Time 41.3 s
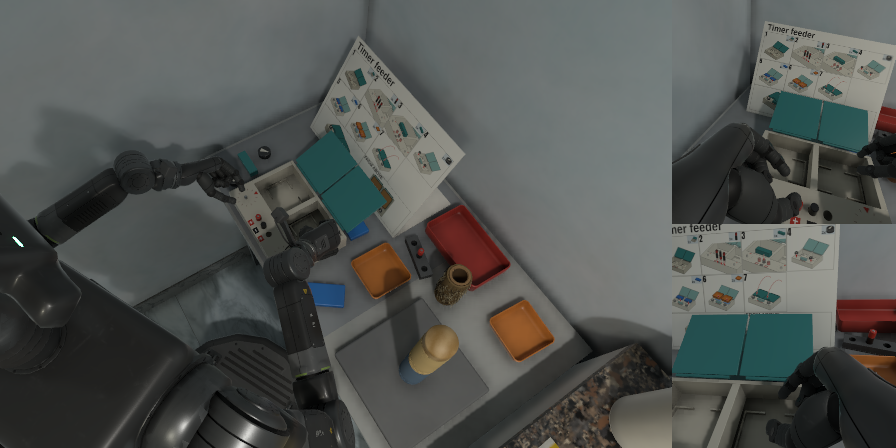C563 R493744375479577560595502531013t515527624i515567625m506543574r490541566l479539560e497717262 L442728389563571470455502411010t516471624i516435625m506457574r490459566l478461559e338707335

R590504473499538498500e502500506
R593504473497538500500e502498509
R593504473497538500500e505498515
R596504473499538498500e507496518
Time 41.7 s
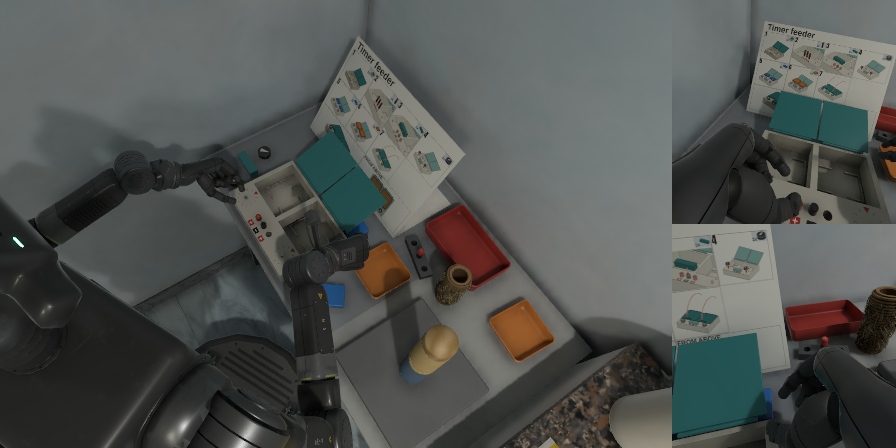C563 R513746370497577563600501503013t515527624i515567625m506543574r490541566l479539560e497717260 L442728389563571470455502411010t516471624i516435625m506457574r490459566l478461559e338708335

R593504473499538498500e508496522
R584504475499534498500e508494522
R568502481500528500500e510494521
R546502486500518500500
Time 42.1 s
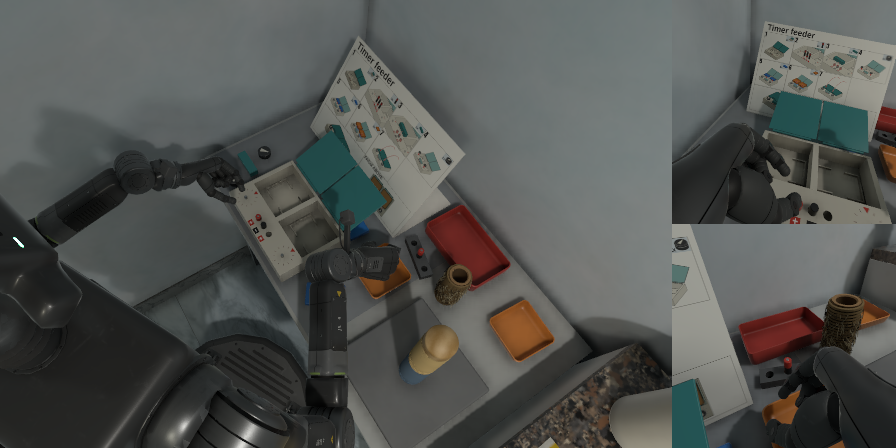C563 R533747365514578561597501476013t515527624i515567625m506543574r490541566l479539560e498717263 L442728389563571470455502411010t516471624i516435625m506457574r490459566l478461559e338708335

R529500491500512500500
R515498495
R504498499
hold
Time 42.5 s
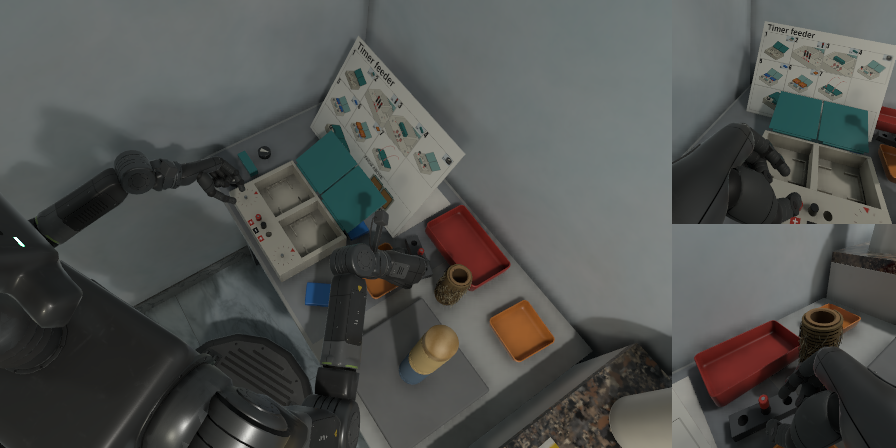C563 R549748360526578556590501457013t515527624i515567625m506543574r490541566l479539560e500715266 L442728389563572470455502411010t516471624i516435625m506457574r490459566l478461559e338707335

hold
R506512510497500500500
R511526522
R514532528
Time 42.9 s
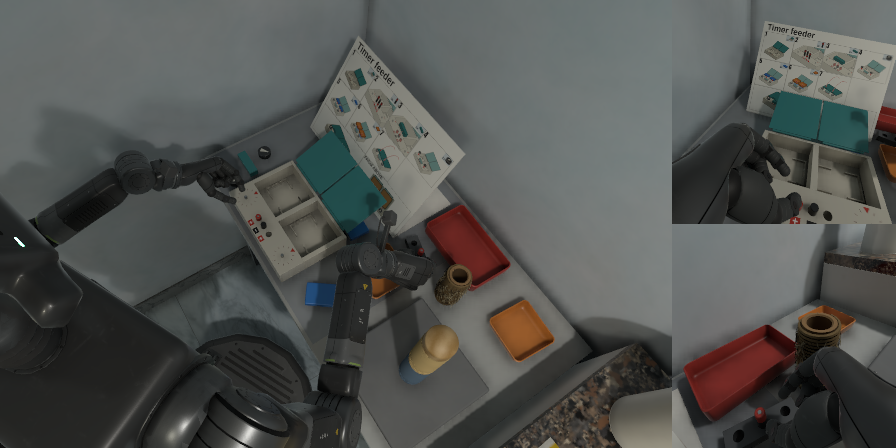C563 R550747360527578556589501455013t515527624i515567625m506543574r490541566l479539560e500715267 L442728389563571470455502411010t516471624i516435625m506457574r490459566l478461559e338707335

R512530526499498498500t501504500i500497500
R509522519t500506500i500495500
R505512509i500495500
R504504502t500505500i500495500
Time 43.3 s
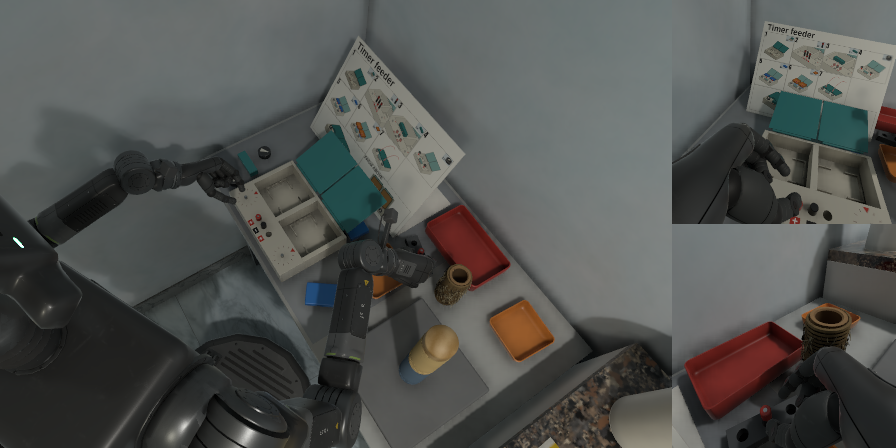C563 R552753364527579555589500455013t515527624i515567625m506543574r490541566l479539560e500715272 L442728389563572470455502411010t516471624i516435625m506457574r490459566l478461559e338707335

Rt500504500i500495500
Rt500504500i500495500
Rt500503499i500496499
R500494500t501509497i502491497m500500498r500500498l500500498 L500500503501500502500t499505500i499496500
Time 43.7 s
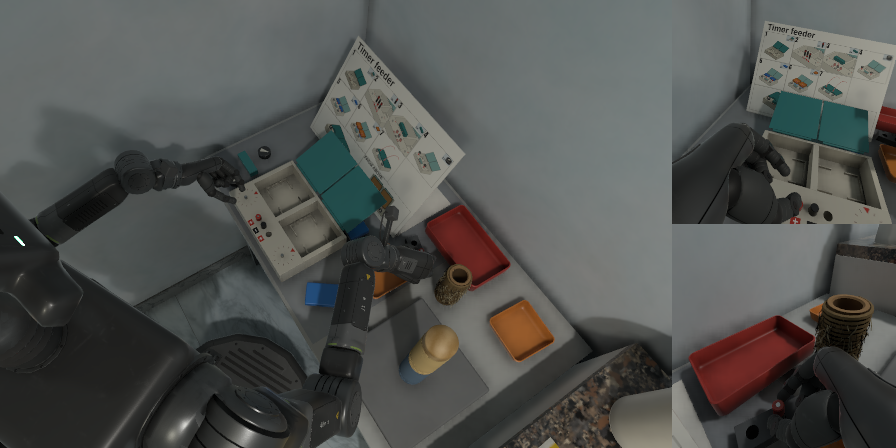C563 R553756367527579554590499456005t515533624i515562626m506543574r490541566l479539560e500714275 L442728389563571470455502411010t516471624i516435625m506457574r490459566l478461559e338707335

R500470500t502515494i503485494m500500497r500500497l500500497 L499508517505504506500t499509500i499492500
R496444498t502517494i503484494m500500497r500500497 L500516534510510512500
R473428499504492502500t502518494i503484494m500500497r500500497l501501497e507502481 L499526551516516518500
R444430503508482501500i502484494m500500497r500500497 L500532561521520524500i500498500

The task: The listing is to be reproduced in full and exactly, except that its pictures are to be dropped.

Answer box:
Time 41.3 s
C563 R493744375479577560595502531013t515527624i515567625m506543574r490541566l479539560e497717262 L442728389563571470455502411010t516471624i516435625m506457574r490459566l478461559e338707335

R590504473499538498500e502500506
R593504473497538500500e502498509
R593504473497538500500e505498515
R596504473499538498500e507496518
Time 41.7 s
C563 R513746370497577563600501503013t515527624i515567625m506543574r490541566l479539560e497717260 L442728389563571470455502411010t516471624i516435625m506457574r490459566l478461559e338708335

R593504473499538498500e508496522
R584504475499534498500e508494522
R568502481500528500500e510494521
R546502486500518500500
Time 42.1 s
C563 R533747365514578561597501476013t515527624i515567625m506543574r490541566l479539560e498717263 L442728389563571470455502411010t516471624i516435625m506457574r490459566l478461559e338708335

R529500491500512500500
R515498495
R504498499
hold
Time 42.5 s
C563 R549748360526578556590501457013t515527624i515567625m506543574r490541566l479539560e500715266 L442728389563572470455502411010t516471624i516435625m506457574r490459566l478461559e338707335

hold
R506512510497500500500
R511526522
R514532528
Time 42.9 s
C563 R550747360527578556589501455013t515527624i515567625m506543574r490541566l479539560e500715267 L442728389563571470455502411010t516471624i516435625m506457574r490459566l478461559e338707335

R512530526499498498500t501504500i500497500
R509522519t500506500i500495500
R505512509i500495500
R504504502t500505500i500495500
Time 43.3 s
C563 R552753364527579555589500455013t515527624i515567625m506543574r490541566l479539560e500715272 L442728389563572470455502411010t516471624i516435625m506457574r490459566l478461559e338707335

Rt500504500i500495500
Rt500504500i500495500
Rt500503499i500496499
R500494500t501509497i502491497m500500498r500500498l500500498 L500500503501500502500t499505500i499496500
Time 43.7 s
C563 R553756367527579554590499456005t515533624i515562626m506543574r490541566l479539560e500714275 L442728389563571470455502411010t516471624i516435625m506457574r490459566l478461559e338707335

R500470500t502515494i503485494m500500497r500500497l500500497 L499508517505504506500t499509500i499492500
R496444498t502517494i503484494m500500497r500500497 L500516534510510512500
R473428499504492502500t502518494i503484494m500500497r500500497l501501497e507502481 L499526551516516518500
R444430503508482501500i502484494m500500497r500500497 L500532561521520524500i500498500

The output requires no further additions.